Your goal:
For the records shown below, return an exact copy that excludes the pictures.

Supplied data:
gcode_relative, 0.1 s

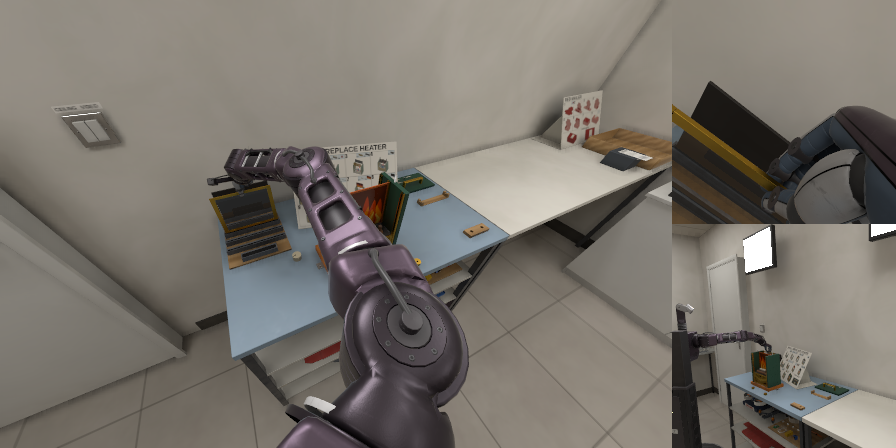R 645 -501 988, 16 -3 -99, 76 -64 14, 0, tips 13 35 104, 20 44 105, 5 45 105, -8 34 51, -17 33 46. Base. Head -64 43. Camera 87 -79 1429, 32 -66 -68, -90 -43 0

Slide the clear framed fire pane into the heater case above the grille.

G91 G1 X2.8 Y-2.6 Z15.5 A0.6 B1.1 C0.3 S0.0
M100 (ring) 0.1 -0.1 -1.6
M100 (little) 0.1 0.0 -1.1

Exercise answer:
gcode_relative, 0.1 s

R 645 -501 988, 16 -3 -99, 76 -64 14, 0, tips 13 35 104, 20 44 105, 5 45 105, -8 34 51, -17 33 46. Base. Head -64 43. Camera 87 -79 1429, 32 -66 -68, -90 -43 0

Slide the clear framed fire pane into the heater case above the grille.

G91 G1 X2.8 Y-2.6 Z15.5 A0.6 B1.1 C0.3 S0.0
M100 (ring) 0.1 -0.1 -1.6
M100 (little) 0.1 0.0 -1.1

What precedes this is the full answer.